CIHR Canadian National Brain Bee 2015 Participants
Calgary student wins best brain in Canada!
Photo: Hamilton, Ontario – May 30, 2015 – Top left: Dr. Rajesh Ramachandran Nair, Tyler Pollock. Middle left: Chang (Rachel) Lu (Vancouver Brain Bee), Hyeok (Steven) Jun Lee (Hamilton Brain Bee), Yejun Hong (Edmonton Brain Bee), Jordan Waters (Guelph Brain Bee), Dr. Judith Shedden (Chair CCNBB), Dr. Eric Marcotte (CIHR), Dr. Ayesha Khan, Dr. Nikol Piskuric, Rachel Gador (Winnipeg Brain Bee), Yao (Esa) Li (London Brain Bee), Michelle Ruhigisha (Victoria Brain Bee). Bottom left: Abbie Liu (Saskatchewan Brain Bee), Robyn Hana Loves (Ottawa Brain Bee), Janson Kappen (Calgary Brain Bee), Shannon Egan (Toronto Brain Bee), Melina Thibault (Montreal Brain Bee), Courtney Clarke (Newfoundland Brain Bee), Zarina Mamoukhova (Waterloo Brain Bee), Alexandra Overvelde (Kingston Brain Bee)
Congratulations to our top three winners!
- Janson Kappen, Westmount Charter High School, Calgary
- Yao (Esa) Li, A.B. Lucas Secondary School, London
- Jordan Waters, John F. Ross Collegiate Vocational Institute, Guelph
Photo: Hamilton, Ontario – May 30, 2015 – National Brain Bee organizer Dr. Judith Shedden (left), winner Janson Kappen of Calgary (middle), and CIHR representative Dr. Eric Marcotte (right)
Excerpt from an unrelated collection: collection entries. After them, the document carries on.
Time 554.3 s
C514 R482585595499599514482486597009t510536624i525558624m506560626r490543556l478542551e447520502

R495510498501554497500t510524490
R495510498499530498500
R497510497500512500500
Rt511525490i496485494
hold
On May 30, 15 “brainy” high school students from across Canada competed in the 8th annual CIHR Canadian National Brain Bee at McMaster University in Hamilton, Ontario. Through a spelling bee-like competition, they answered questions to show how well they know neuroscience and the brain. The first place winner Janson Kappen from Westmount Charter High School, Calgary, Alberta, earned the title of best brain in Canada by answering questions about memory, sleep, intelligence, emotion, perception, stress, aging, brain-imaging, neurology, neurotransmitters, genetics and brain disease.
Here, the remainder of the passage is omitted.